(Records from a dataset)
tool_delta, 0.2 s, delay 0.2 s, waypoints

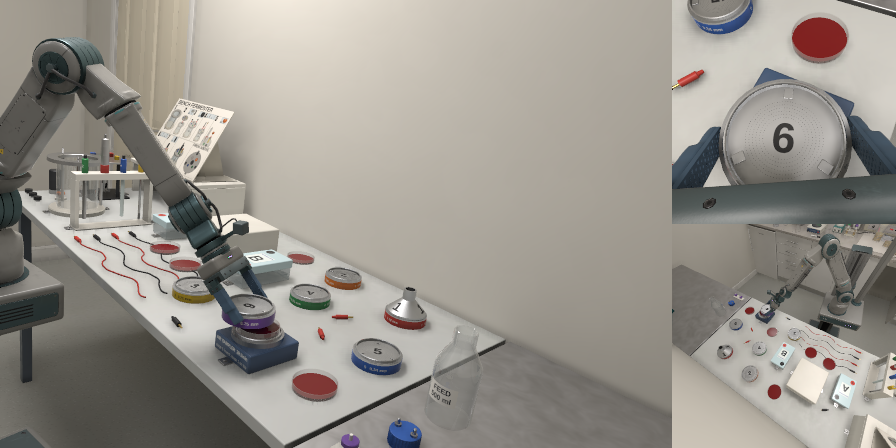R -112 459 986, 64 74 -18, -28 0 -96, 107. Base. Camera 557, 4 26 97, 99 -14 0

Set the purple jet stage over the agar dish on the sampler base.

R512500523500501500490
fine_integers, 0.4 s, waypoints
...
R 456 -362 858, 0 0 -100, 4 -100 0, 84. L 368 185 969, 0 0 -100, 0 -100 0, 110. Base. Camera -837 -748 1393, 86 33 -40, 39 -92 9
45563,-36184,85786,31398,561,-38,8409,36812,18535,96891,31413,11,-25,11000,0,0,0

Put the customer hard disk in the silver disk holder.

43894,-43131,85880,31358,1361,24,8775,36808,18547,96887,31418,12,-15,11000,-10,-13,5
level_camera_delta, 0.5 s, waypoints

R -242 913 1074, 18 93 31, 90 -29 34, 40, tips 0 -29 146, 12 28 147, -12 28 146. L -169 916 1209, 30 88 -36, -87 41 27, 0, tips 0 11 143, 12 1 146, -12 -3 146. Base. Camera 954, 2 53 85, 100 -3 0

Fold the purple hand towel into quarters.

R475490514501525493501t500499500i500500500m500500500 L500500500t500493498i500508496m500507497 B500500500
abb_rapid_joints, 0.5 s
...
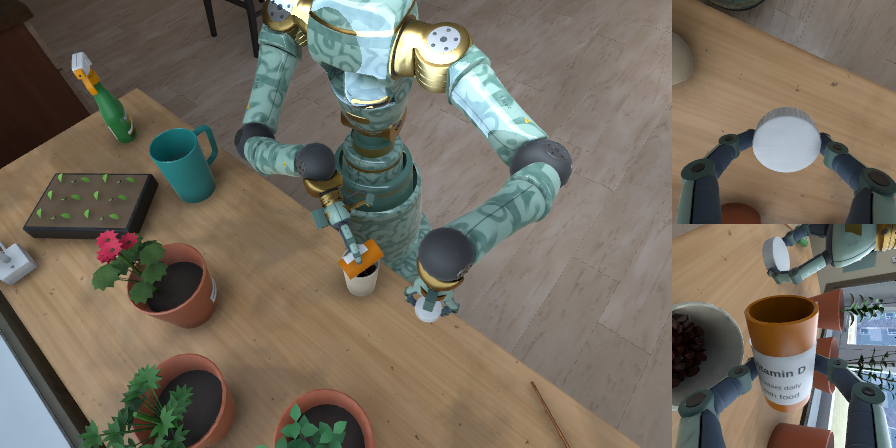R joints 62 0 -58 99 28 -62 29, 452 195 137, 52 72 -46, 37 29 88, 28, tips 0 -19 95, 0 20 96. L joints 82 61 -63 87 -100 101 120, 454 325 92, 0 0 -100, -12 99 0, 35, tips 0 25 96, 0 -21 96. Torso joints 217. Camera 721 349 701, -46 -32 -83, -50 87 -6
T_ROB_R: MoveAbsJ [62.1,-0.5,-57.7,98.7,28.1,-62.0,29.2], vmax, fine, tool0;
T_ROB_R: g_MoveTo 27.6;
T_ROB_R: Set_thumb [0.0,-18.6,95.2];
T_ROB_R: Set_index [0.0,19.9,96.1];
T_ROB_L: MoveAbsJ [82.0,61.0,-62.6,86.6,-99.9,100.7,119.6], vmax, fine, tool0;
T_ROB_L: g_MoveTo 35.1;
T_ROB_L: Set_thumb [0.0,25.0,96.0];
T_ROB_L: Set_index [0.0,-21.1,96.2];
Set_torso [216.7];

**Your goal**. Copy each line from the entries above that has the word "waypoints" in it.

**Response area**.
tool_delta, 0.2 s, delay 0.2 s, waypoints
fine_integers, 0.4 s, waypoints
level_camera_delta, 0.5 s, waypoints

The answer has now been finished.